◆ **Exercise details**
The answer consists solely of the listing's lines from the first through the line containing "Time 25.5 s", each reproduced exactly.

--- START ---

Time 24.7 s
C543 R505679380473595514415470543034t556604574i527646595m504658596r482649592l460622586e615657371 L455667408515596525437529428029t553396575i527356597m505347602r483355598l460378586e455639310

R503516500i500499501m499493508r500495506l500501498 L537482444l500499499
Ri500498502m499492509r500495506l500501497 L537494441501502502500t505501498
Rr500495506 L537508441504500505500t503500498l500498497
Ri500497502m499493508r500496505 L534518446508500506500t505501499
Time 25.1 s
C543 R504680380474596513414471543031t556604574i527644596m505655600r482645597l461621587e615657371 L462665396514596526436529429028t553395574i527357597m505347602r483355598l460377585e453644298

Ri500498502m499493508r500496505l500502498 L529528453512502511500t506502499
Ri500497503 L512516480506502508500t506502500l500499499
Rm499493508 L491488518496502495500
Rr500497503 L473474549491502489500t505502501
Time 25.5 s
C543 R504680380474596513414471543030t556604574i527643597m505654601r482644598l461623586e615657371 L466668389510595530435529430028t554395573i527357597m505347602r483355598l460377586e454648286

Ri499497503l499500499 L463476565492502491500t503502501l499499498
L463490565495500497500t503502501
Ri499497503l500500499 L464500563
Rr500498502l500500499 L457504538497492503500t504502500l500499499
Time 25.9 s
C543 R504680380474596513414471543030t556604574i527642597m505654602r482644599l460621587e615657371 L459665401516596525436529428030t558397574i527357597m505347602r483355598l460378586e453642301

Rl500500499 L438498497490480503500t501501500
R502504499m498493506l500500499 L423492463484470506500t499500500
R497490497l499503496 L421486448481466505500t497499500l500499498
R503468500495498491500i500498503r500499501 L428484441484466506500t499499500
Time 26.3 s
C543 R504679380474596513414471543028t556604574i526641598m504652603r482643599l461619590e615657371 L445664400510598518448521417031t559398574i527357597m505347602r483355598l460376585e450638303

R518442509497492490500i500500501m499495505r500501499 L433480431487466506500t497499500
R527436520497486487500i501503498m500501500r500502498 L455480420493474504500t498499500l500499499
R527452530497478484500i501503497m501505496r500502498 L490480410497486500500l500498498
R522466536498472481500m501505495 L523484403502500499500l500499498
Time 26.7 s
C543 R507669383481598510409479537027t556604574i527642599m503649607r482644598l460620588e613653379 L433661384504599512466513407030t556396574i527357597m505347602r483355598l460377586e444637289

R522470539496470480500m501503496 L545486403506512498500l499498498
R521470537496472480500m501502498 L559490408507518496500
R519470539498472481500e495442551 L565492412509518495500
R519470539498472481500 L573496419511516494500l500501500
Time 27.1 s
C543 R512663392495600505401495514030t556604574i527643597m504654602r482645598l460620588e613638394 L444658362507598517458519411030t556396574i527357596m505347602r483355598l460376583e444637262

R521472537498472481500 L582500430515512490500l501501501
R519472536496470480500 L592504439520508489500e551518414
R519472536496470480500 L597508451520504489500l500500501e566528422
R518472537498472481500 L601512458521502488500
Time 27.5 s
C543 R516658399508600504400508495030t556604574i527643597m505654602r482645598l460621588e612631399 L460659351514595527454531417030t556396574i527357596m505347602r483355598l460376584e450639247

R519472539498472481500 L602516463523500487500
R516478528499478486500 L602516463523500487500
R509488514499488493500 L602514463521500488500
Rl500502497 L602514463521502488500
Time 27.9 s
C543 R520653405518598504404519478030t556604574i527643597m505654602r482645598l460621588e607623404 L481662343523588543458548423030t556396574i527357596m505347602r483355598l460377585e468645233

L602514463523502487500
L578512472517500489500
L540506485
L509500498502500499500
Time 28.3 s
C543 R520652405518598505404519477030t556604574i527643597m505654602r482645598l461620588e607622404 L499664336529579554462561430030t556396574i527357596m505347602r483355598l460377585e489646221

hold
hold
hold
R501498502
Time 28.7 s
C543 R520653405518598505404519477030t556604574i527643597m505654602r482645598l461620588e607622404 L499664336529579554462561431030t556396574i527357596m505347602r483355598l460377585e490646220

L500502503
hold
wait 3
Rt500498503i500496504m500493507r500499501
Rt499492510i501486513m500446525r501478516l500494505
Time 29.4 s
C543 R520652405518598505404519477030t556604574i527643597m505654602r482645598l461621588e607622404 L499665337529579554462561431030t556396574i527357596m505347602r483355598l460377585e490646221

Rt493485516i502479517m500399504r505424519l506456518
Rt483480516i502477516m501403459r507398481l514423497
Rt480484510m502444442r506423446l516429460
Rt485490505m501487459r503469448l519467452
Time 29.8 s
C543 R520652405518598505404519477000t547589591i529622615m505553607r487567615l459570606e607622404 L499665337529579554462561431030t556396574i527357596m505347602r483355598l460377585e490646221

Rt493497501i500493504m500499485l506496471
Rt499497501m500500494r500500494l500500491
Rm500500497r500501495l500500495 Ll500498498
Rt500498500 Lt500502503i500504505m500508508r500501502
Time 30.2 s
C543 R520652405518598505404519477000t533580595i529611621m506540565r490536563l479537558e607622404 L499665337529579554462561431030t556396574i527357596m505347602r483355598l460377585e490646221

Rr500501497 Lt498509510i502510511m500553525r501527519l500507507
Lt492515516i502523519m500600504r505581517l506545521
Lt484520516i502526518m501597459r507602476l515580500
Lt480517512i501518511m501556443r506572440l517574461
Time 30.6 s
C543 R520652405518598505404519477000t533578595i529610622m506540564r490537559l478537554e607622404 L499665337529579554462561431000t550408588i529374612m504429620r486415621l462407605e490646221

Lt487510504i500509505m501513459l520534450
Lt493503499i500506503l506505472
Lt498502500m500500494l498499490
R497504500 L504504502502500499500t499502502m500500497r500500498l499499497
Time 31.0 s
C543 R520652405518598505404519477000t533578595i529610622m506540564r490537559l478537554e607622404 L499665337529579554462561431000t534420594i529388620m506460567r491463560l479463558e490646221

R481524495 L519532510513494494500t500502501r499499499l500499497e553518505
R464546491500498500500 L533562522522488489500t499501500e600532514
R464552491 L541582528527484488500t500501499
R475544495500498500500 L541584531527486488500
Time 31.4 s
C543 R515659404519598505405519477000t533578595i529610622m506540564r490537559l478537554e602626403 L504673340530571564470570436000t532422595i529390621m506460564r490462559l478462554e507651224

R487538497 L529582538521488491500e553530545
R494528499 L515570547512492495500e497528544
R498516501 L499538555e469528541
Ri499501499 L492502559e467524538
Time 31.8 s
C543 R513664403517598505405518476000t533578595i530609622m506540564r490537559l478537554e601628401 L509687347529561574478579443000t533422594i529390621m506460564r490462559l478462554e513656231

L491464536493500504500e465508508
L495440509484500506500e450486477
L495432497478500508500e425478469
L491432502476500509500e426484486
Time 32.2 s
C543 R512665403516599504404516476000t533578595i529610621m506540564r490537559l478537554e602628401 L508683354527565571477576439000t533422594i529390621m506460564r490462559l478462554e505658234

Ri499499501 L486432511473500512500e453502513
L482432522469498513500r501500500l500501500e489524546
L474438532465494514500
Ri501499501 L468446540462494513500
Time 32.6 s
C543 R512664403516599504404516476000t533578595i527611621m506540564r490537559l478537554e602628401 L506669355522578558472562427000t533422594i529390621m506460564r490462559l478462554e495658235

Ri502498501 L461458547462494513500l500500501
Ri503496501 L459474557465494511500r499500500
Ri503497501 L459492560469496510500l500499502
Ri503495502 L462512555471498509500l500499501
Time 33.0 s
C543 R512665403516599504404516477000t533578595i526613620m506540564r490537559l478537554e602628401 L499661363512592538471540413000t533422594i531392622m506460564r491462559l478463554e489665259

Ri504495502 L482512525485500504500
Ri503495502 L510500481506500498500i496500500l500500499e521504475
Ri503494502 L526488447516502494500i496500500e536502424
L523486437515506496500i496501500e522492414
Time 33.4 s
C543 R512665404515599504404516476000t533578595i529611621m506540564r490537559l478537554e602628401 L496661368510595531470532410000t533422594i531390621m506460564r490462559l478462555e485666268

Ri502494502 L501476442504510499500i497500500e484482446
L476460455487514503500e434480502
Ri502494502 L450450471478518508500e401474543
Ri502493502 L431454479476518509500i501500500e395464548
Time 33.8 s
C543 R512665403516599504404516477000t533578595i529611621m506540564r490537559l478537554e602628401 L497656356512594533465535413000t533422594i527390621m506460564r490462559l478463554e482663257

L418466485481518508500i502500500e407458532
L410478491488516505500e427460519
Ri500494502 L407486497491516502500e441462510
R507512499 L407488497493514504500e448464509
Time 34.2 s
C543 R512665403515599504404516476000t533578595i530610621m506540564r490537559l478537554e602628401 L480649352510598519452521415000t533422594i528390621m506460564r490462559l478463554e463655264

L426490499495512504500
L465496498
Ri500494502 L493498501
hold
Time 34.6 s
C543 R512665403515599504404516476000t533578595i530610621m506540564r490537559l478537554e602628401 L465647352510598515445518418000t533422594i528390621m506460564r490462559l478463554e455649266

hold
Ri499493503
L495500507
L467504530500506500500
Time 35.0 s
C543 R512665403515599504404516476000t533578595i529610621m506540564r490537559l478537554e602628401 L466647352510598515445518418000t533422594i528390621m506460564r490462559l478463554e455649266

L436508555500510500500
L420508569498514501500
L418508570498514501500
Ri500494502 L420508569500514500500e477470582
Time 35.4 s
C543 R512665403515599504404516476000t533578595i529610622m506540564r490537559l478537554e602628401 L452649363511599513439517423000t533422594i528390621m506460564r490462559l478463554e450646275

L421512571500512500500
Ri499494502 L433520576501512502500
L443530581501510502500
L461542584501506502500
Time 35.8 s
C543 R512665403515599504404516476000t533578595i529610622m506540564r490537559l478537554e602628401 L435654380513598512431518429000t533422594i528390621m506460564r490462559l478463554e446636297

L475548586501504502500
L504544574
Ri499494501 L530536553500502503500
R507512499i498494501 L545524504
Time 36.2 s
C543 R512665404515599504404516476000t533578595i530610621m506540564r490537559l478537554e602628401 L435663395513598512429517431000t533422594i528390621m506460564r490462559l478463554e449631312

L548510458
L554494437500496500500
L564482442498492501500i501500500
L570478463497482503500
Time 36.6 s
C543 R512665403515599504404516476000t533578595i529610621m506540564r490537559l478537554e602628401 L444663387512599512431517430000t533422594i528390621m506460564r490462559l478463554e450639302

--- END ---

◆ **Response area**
Time 24.7 s
C543 R505679380473595514415470543034t556604574i527646595m504658596r482649592l460622586e615657371 L455667408515596525437529428029t553396575i527356597m505347602r483355598l460378586e455639310

R503516500i500499501m499493508r500495506l500501498 L537482444l500499499
Ri500498502m499492509r500495506l500501497 L537494441501502502500t505501498
Rr500495506 L537508441504500505500t503500498l500498497
Ri500497502m499493508r500496505 L534518446508500506500t505501499
Time 25.1 s
C543 R504680380474596513414471543031t556604574i527644596m505655600r482645597l461621587e615657371 L462665396514596526436529429028t553395574i527357597m505347602r483355598l460377585e453644298

Ri500498502m499493508r500496505l500502498 L529528453512502511500t506502499
Ri500497503 L512516480506502508500t506502500l500499499
Rm499493508 L491488518496502495500
Rr500497503 L473474549491502489500t505502501
Time 25.5 s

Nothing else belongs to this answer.